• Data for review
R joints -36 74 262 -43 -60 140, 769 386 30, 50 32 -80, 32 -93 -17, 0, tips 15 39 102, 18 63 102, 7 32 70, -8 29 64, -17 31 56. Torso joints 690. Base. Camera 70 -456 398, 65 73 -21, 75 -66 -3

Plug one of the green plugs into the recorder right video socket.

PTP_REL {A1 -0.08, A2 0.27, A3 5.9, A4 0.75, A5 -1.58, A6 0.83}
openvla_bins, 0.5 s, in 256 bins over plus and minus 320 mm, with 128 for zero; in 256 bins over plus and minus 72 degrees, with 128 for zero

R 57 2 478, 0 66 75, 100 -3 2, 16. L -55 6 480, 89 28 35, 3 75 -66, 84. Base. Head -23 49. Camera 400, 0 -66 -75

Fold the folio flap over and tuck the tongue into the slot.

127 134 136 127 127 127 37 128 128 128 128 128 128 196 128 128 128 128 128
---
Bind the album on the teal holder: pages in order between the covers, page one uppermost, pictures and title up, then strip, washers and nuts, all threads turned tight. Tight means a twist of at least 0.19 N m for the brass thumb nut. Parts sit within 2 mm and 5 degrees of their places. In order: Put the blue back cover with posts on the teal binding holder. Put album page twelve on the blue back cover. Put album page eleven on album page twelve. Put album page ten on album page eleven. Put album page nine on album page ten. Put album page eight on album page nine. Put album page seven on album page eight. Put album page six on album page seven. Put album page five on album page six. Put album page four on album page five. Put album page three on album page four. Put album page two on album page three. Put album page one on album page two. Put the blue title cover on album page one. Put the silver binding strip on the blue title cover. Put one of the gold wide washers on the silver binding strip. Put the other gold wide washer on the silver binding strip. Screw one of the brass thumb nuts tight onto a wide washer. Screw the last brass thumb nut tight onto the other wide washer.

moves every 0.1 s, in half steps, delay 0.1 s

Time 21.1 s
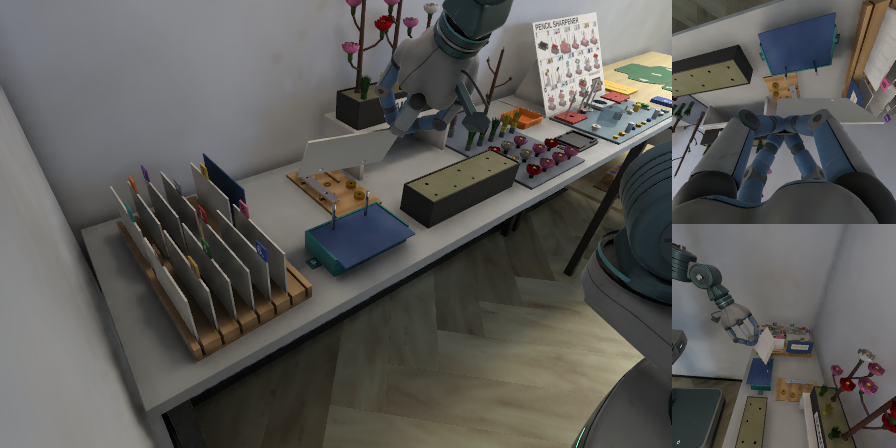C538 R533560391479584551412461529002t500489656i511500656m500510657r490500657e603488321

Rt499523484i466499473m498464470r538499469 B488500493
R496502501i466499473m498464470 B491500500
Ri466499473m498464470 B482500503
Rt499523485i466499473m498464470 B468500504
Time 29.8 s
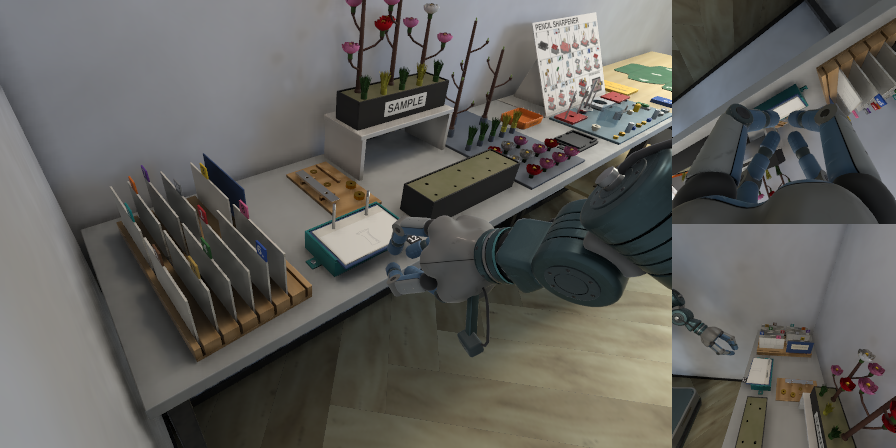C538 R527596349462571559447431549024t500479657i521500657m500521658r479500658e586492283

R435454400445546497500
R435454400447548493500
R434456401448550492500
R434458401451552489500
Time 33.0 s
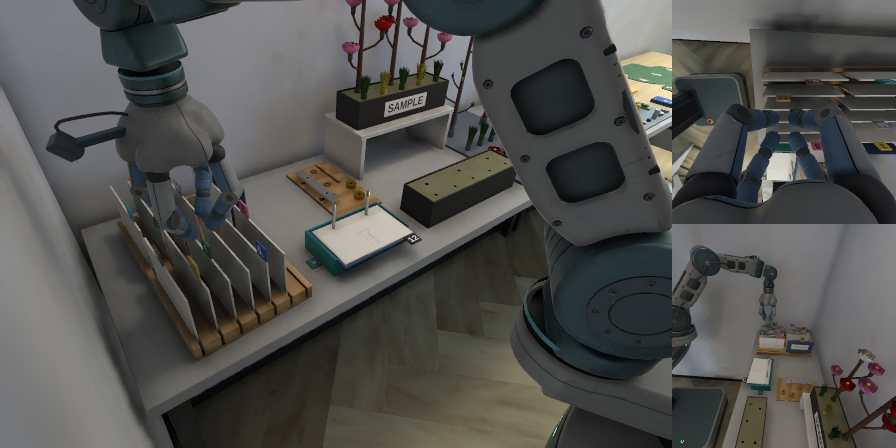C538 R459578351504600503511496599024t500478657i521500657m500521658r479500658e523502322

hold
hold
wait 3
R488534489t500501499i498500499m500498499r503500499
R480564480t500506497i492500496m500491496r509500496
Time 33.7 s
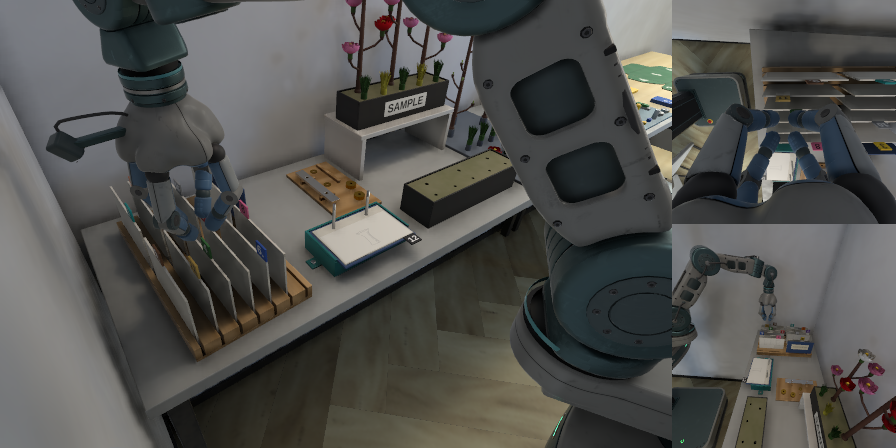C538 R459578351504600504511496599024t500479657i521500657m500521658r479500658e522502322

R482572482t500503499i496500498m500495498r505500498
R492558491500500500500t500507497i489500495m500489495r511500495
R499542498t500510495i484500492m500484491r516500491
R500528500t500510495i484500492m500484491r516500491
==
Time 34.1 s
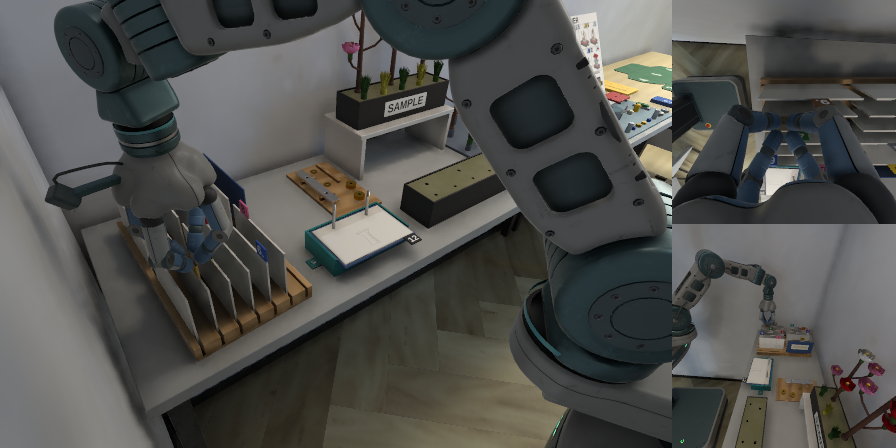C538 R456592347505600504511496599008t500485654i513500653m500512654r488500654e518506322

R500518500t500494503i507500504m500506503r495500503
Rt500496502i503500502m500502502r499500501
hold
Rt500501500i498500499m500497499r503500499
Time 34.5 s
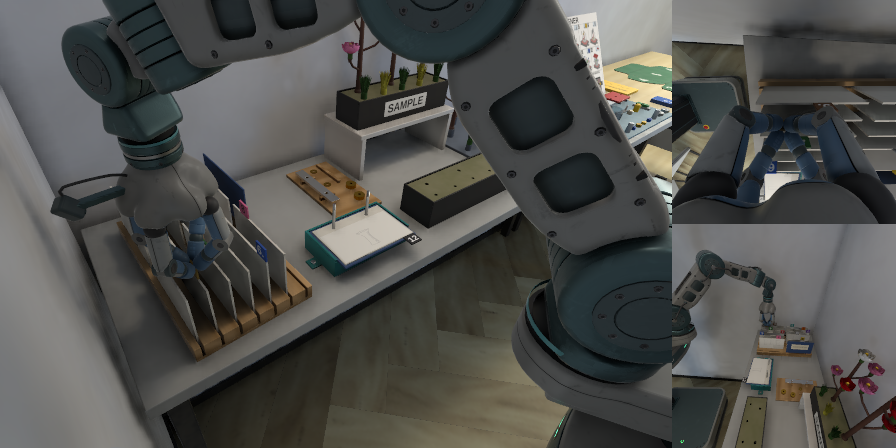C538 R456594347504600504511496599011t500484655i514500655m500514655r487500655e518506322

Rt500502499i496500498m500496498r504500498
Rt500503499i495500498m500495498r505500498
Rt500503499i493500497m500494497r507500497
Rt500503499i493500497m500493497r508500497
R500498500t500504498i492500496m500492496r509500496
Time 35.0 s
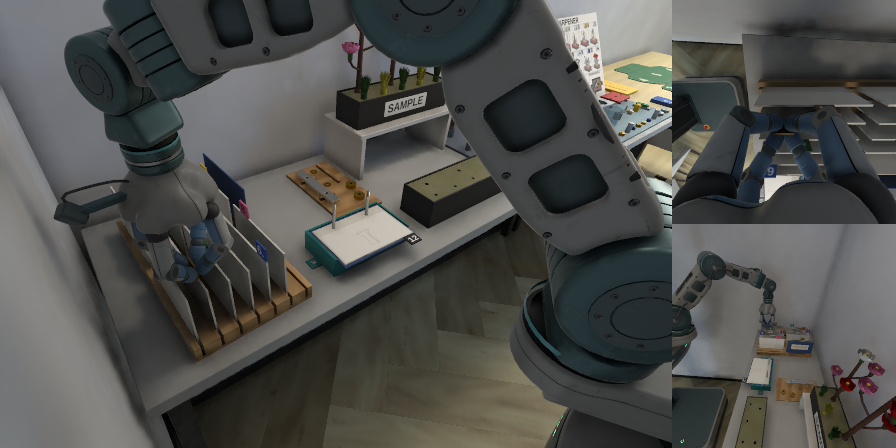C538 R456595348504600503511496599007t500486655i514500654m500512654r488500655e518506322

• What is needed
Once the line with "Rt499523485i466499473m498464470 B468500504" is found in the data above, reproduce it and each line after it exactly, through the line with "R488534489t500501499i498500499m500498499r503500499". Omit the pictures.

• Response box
Rt499523485i466499473m498464470 B468500504
Time 29.8 s
C538 R527596349462571559447431549024t500479657i521500657m500521658r479500658e586492283

R435454400445546497500
R435454400447548493500
R434456401448550492500
R434458401451552489500
Time 33.0 s
C538 R459578351504600503511496599024t500478657i521500657m500521658r479500658e523502322

hold
hold
wait 3
R488534489t500501499i498500499m500498499r503500499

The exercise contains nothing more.